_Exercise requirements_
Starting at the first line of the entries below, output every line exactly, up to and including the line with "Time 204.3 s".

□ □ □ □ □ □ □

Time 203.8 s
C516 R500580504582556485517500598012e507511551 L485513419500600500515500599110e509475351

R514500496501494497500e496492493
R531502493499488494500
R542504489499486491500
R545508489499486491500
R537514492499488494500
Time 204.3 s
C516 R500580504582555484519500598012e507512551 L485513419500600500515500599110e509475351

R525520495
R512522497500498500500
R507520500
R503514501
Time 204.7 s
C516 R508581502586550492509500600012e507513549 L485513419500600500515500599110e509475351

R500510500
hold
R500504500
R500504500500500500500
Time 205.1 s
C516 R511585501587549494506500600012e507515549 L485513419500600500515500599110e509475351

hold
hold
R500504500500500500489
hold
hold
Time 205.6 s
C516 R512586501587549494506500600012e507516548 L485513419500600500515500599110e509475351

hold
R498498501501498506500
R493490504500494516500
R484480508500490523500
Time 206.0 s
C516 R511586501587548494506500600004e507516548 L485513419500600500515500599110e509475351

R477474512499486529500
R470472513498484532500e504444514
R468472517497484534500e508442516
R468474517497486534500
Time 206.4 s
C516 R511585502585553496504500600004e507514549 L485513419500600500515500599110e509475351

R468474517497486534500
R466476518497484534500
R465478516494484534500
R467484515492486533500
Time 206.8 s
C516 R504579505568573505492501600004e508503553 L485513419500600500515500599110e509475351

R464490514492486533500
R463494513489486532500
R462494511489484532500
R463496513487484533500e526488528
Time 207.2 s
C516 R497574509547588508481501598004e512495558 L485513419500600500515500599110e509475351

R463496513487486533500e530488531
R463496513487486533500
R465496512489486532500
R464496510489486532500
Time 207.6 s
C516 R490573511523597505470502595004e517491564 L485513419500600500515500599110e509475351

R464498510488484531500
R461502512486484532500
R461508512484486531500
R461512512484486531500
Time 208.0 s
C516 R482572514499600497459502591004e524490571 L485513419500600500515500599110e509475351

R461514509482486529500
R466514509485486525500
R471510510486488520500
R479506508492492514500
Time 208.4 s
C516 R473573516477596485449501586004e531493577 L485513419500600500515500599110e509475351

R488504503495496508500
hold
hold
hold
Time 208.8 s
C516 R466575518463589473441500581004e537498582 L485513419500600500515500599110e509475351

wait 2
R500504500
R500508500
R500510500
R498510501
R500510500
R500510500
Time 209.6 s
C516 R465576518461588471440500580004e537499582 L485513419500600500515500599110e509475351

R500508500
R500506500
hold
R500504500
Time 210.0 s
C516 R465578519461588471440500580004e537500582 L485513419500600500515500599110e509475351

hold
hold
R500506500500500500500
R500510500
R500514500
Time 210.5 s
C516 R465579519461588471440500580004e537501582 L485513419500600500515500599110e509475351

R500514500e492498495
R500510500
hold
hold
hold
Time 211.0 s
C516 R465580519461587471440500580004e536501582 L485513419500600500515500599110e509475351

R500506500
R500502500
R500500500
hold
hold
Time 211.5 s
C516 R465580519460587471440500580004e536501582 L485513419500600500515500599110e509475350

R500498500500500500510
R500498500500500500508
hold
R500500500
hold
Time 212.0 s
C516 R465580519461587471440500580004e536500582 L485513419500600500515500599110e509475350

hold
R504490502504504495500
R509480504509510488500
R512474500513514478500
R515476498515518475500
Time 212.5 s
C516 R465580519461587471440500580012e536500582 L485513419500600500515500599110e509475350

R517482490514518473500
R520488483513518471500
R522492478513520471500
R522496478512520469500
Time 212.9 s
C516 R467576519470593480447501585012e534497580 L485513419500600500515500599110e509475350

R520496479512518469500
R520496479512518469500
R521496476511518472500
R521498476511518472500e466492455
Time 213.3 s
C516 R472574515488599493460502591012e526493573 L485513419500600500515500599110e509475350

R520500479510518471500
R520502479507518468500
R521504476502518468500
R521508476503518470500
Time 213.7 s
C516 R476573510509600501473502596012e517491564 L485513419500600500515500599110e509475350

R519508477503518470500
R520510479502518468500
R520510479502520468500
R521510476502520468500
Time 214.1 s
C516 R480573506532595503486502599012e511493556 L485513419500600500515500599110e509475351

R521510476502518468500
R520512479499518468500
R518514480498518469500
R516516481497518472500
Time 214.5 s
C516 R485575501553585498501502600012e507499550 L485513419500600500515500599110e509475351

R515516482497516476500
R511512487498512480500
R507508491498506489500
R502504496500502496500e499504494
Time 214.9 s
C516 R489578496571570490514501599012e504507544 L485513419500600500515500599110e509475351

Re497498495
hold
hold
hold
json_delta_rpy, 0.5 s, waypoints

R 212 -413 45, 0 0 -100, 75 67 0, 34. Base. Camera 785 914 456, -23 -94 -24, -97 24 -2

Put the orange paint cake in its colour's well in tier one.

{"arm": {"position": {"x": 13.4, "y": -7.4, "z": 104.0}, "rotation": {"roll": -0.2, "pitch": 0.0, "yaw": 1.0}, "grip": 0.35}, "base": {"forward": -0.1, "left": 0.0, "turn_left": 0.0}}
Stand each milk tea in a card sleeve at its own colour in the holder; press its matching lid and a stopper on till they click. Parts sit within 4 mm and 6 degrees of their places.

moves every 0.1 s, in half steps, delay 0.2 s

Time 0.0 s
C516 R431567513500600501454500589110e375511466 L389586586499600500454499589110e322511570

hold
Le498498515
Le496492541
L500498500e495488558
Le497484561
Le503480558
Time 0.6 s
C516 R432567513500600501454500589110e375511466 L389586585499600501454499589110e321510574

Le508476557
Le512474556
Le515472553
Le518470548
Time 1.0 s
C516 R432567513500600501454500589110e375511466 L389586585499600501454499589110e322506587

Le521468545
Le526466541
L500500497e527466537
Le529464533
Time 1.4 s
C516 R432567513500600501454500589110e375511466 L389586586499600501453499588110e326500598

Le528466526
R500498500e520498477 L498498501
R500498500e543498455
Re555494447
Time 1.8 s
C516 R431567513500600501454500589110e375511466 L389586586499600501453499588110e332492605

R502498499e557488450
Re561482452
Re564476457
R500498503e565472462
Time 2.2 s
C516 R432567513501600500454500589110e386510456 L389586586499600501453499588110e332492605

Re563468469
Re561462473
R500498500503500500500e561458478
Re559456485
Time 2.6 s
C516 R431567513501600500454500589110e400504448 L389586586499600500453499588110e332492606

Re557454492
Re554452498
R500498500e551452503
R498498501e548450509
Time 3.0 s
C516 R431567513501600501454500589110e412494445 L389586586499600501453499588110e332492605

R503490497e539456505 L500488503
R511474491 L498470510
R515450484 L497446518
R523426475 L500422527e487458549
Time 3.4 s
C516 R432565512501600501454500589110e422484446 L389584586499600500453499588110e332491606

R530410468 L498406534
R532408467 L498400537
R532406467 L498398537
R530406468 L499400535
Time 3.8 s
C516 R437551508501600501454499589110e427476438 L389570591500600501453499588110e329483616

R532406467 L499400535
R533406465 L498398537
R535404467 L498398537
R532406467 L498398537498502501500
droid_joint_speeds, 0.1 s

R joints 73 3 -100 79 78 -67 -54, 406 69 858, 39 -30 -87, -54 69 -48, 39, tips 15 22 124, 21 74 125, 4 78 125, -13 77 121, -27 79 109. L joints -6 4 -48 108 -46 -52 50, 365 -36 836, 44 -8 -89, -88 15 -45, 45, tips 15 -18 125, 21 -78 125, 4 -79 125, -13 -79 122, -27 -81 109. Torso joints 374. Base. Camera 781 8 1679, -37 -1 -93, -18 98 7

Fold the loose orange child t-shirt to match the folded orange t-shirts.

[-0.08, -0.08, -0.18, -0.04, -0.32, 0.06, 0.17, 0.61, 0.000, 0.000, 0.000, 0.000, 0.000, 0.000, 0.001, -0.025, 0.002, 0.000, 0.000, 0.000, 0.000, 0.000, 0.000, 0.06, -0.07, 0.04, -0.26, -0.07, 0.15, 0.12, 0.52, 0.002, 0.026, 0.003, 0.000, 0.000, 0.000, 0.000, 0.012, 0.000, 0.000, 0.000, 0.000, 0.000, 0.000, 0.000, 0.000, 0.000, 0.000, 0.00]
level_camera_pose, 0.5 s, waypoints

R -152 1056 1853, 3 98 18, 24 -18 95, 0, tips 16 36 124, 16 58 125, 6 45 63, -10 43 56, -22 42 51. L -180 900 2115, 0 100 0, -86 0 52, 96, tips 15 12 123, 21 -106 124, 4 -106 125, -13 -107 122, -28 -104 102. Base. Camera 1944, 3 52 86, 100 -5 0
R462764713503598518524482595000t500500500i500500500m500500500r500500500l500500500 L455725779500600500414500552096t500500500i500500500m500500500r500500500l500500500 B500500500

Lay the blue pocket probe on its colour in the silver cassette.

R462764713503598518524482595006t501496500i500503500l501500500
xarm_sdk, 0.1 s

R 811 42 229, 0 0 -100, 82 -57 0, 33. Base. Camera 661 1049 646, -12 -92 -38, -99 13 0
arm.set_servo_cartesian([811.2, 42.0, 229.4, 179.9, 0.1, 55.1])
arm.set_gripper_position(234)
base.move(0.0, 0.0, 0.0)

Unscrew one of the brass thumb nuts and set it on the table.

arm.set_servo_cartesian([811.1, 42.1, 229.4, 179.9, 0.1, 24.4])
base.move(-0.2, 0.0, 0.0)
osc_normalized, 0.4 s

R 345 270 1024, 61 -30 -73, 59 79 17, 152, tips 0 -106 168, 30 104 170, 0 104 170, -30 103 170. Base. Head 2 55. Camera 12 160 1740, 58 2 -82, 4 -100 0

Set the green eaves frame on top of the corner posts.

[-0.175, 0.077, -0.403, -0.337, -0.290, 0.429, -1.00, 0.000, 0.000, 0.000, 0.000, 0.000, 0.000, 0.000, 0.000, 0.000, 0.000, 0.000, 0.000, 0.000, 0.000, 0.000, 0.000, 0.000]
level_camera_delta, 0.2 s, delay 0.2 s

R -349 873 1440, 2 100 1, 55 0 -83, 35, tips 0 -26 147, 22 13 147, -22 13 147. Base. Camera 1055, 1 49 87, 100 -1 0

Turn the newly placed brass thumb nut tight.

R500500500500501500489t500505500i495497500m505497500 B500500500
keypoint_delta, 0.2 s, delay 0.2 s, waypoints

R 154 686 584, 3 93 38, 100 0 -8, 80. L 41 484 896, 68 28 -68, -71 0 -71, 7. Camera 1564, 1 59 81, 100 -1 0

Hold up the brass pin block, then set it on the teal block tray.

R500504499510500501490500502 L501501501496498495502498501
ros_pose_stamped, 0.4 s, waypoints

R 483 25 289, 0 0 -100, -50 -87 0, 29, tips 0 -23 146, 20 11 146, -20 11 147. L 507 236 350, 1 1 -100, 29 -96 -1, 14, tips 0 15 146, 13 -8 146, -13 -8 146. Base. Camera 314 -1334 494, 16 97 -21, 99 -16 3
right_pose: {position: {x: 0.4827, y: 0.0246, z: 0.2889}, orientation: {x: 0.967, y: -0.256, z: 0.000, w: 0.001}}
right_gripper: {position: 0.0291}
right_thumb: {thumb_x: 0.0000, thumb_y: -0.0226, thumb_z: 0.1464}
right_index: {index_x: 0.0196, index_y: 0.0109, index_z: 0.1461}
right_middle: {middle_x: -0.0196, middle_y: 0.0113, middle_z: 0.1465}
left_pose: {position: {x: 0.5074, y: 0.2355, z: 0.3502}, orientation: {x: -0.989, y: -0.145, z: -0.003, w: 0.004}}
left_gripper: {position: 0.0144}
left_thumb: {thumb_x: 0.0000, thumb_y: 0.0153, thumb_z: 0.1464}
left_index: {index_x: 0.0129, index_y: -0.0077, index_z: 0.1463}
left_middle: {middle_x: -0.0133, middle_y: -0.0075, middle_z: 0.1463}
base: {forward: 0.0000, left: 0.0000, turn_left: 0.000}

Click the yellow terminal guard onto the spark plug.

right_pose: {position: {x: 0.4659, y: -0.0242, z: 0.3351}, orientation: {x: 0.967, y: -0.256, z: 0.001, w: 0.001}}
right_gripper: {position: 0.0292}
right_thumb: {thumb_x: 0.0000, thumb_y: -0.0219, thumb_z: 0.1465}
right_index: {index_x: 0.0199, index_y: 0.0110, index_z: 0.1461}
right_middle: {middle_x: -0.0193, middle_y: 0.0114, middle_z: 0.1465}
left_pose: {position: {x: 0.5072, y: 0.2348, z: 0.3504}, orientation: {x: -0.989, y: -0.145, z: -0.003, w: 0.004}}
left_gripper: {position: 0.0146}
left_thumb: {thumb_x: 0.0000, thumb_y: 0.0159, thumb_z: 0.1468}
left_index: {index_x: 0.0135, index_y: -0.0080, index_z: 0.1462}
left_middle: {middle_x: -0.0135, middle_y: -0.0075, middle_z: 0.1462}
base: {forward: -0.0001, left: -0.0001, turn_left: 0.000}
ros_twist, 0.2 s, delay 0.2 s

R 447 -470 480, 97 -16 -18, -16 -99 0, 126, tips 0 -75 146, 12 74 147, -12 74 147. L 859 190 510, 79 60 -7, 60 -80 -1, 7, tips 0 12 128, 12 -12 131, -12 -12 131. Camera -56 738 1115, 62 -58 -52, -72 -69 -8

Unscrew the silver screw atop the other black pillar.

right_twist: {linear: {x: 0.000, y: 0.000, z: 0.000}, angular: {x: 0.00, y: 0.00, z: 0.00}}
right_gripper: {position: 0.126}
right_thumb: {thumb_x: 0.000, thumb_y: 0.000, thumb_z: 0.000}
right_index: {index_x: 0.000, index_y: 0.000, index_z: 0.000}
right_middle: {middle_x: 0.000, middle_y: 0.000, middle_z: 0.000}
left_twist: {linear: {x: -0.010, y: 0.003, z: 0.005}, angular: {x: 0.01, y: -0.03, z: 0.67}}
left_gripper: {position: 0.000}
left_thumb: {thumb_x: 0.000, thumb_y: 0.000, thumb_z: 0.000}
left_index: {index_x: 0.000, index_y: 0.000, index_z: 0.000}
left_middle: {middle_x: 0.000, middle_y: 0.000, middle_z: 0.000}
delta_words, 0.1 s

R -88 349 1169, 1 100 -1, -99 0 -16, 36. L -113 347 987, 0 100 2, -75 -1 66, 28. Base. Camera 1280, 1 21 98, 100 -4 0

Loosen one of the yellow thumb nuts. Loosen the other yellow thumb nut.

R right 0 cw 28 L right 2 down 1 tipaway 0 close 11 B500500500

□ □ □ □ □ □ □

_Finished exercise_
Time 203.8 s
C516 R500580504582556485517500598012e507511551 L485513419500600500515500599110e509475351

R514500496501494497500e496492493
R531502493499488494500
R542504489499486491500
R545508489499486491500
R537514492499488494500
Time 204.3 s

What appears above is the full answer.